Kinetics of hepatic fibrosis after infection with S. mansoni. Groups of C57BL/6, BALB/c, and C3H/HeN mice were infected with 25–30 S. mansoni cercariae. 5–10 animals per group were killed at the time points specified. Fibrosis was assessed by the amount of hydroxyproline in micromoles detected in the liver per worm pair. Each data point shows the average values per group ± SE.

Figure 2.

Kinetics of IL-4/IL-13 receptor mRNA expression in the liver after infection with S. mansoni. Groups of C57BL/6, BALB/c, and C3H/HeN mice were infected with 25–30 S. mansoni cercariae. 5–10 animals per group were killed at the time points specified. RNA was extracted from the liver of individual mice at different time points and RT-PCR was performed as described in Materials and Methods for IL-4Rα1 (A), IL-13Rα2 (B), γc chain (C), and IL-13Rα1 (D). Average densitometric units from 5 to 10 mice per time point are shown.

Figure 3.

IL-13Rα2 mRNA expression is regulated by the type 1/type 2 cytokine response. (A) All mice (IL-10/IL-12–deficient mice [10/12KO], IL-12–deficient mice [12KO], WT, IL-4–deficient mice [4KO], IL-10–deficient mice [10KO], and IL-4/IL-10–deficient mice [4/10KO]) were infected with 25–30 S. mansoni cercariae. 10 animals per group were killed 9 wk after infection. RNA was extracted from the liver and RT-PCR was performed for IL-13Rα2. Bars, average densitometric units ± SD; *, significant difference when compared with WT values as determined by Student's t test. P < 0.05. (B) C57BL/6 (WT) and IFN-γ–deficient (GKO) mice were sensitized with eggs and IL-12 (egg/IL-12) or not and infected with cercariae as described in Materials and Methods.
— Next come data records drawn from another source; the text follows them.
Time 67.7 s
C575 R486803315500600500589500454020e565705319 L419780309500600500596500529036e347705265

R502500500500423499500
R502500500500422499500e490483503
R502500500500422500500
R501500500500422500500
On week 9, mice were killed and IL-13Rα2 mRNA levels were determined in the liver by real-time PCR. *, significant difference when compared with the respective non–IL-12–treated control group as determined by Student's t test. P < 0.05. (C) Naive C57BL/6 (WT) and IFN-γ–deficient (GKO) mice were injected intravenously with 5,000 schistosome eggs and treated with saline (filled bars) or IL-12 (open bars) as described in Materials and Methods. Mice were killed on days 0, 7, and 11 after challenge and total lung RNA was isolated for the detection of IL-13Rα2 mRNA by real-time PCR. *, significant difference when compared with the respective non–IL-12–treated control group as determined by Student's t test. P < 0.05.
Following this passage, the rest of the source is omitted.